Fully Aware of Contagion
Early nineteenth-century Ethiopian society, as d’Abbadie insisted, was fully aware of the contagious character of the disease. So was King Sahla Sellase of Shawa, who, according to Harris, “sought strict seclusion in the remote palace at Machel-wans, where he would see no person until the plague was stayed; and those of his terror-stricken subjects who survived fled for a season from a hill which was declared by the superstitious priesthood to have been blasted by a curse from heaven”. To placate supernatural forces, a black bull was reportedly led through the streets of Ankobar, and the populace carried stones upon their heads as a sign of repentance.
The Reign of Tewodros
Another major epidemic occurred in Ethiopia in the 1850s.

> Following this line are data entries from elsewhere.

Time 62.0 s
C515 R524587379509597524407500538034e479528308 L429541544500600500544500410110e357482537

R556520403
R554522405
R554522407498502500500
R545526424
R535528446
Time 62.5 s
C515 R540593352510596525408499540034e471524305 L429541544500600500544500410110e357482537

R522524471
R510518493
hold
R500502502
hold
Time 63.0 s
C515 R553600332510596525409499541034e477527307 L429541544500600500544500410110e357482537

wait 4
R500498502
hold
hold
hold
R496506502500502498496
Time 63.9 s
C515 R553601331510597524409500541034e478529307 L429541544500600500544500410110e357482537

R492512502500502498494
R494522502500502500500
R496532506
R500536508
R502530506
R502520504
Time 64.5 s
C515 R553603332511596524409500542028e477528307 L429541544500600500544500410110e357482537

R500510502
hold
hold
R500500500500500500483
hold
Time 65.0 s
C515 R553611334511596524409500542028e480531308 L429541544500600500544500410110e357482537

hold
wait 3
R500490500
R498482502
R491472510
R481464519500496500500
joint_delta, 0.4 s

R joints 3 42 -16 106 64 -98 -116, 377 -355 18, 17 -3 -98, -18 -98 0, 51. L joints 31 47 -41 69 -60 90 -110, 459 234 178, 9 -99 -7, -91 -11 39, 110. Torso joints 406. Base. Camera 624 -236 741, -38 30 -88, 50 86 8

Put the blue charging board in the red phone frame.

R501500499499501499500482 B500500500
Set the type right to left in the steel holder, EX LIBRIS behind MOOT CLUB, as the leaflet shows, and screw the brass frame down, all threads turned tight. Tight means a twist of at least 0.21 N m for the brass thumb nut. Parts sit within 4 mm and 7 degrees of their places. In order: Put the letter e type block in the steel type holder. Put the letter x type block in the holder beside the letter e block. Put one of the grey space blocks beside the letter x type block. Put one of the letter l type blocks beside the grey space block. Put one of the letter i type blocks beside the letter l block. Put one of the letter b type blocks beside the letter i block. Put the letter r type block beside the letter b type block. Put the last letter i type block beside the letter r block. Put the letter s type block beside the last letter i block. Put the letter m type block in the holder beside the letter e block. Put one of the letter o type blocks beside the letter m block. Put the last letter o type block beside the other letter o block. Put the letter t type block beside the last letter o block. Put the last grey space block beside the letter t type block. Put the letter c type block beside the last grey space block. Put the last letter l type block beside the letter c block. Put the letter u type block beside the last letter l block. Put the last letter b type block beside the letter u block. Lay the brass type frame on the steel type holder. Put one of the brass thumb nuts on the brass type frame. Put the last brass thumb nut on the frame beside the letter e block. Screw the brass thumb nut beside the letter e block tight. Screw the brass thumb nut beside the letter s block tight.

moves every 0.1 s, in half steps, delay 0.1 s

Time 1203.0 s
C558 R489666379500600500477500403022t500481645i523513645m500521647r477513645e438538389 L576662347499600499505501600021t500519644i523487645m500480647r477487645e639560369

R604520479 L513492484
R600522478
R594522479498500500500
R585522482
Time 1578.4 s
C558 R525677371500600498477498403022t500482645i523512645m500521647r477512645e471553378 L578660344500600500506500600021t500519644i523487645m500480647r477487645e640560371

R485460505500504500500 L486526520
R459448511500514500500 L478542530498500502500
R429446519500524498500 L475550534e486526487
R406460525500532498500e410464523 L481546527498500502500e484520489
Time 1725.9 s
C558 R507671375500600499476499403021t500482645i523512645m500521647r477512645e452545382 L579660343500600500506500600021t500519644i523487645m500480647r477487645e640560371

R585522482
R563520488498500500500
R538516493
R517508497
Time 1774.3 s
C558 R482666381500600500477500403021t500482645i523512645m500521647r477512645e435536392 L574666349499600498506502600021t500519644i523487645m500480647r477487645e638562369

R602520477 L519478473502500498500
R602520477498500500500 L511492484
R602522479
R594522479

It was particularly serious in the west of the country towards the Sudan frontier. In 1856 the missionary Flad recorded that on a two-and-a-half mile journey along the trade route from Matamma to Wahni he saw no less than one hundred skeletons. He adds that fifteen to twenty persons were dying daily at each of the villages he passed. People once again sought safety in flight: there was a great exodus from Matamma to the highlands, and at Wahni there were only five merchants, all the remainder having fled to the hills.
An Ethiopian chronicler, Dabtara Zaneb, commented that God sent down a major epidemic and that innumerable people died all over the country. The disease, which took the form of diarrhoea and vomiting, killed people, he says, irrespective of whether they were standing, sitting, or sleeping. Death came so suddenly that the disease was called the naftagna fangel because it struck down its victims as swiftly as did a naftagna, or rifleman. In Shawa, however, the term agwert also continued to be used. Another chronicler, Alaqa Walda Maryam, however, also referred to the epidemic as naftagna, He declared that it broke out among Emperor Tewodros’s troops, many of whom succumbed to this “truly terrible” disease that killed large numbers of people between dawn and dusk on a single day.
Consul Plowden
The extent of the dislocation caused by this epidemic was underlined in a report by British Consul Plowden. He wrote on June 23, 1856, that Emperor Tewodros, then in Gojjam, had planned to march into Tegre to suppress a rebellion there, but the “fatal cholera” had “disorganized the army.” The epidemic, he added, “is ravaging the country, and scarce any who are attacked recover, it last appeared here twenty-two years since [i.e., in 1834], and the consternation it now causes is in proportion to the ignorance of the people, and the inefficiency of medical aid; all business, even markets, are suspended.” The Emperor, however, later struck camp, and sought higher ground. On the way many men fell off their horses and mules, but upon the army’s entering Bagemder the disease miraculously came to an end – in Walda Maryam’s pious words, “through the goodness of Christ.”